TFF33: Shinjuku Swan
Kabuchiko, quartiere a luci rosse. Un gruppo di uomini, chiamati “procacciatori”, adesca delle seducenti ragazze per strada, promettendo loro protezione.
Il biondo ossigenato Tatsuhiko Shiratori è un giovane della metropoli senza un soldo che si imbatte nella gang capitanata da Hideyoshi Minami, il quale dice di averlo conosciuto in un lontano passato. Ma Tatsuhiko non sembra ricordarsene e viene, allora, pestato a sangue. Viene, poi, trovato e addestrato dal procacciatore Matora. Tatsuhiko si accorge così di quanto sia facile adescare ragazze in cerca di fortuna e scopre di essere piuttosto bravo: le ragazze si fidano di lui, conquistate dalle sue maniere gentili. Tra queste spicca Ageha, l’unica che riesce a far breccia nel cuore di Tatsuhiko.
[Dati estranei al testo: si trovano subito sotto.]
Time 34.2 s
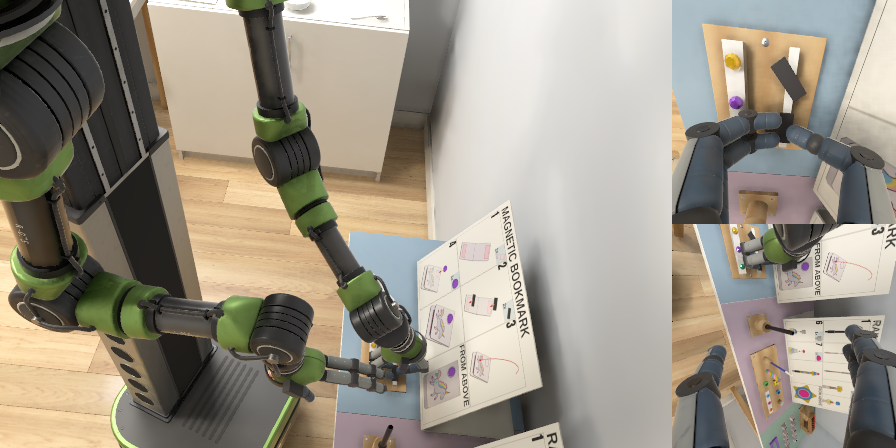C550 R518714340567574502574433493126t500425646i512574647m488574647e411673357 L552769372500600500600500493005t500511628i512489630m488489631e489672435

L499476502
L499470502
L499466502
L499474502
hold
La ragazza si fida ciecamente di lui, tanto che inizia a chiamarlo “il mio principe” per via della sua somiglianza con il protagonista del suo libro preferito: Shinjuku Swan, che altri non è che una versione nipponica de Il piccolo principe. La ragazza comincia, dunque, a frequentarlo, nascondendogli, però, il fatto di essere una tossicodipendente. Ma le cose di cui Tatsuhiko è all’oscuro sono troppe e presto dovrà scontrarsi con un nemico che viene dal passato, scoprendo così la dura vita del paesaggio urbano.
Yakuza, prostitute, soldi, vita notturna, pestaggi…questo è il Giappone contemporaneo visto con gli occhi lucidi del visionario Sion Sono. In effetti, Shinjuku Swan è l’opera più realista dell’irrealista Sion Sono. Tatsuhiko Shiratori, come dice la stessa Ageha, è un puro di cuore che viene risucchiato dal corrotto inferno cittadino, a cui, fin dall’inizio, cerca di sottarsi per salvaguardare la sua onesta ingenuità.
Ispirato ad un manga di Ken Wakui, Shinjuku Swan sembra, per certi versi, molto vicino a Tokyo Tribe, opera precedente dello stesso regista. Sono esplora un territorio più classico: quello del film yakuza, un prototipo proprio del cinema nipponico, e lo fa raccontando una storia piuttosto semplice, ma finendo per piegarla al proprio stile. Tuttavia, stavolta lo stile di Sono sembra essere meno forte che negli altri lavori e il film sembra più che altro un terreno di sperimentazione che un’opera compiuta. Risulta comunque godibilissimo e forte della lezione di un altro cineasta della penisola nipponica: Takeshi Kitano.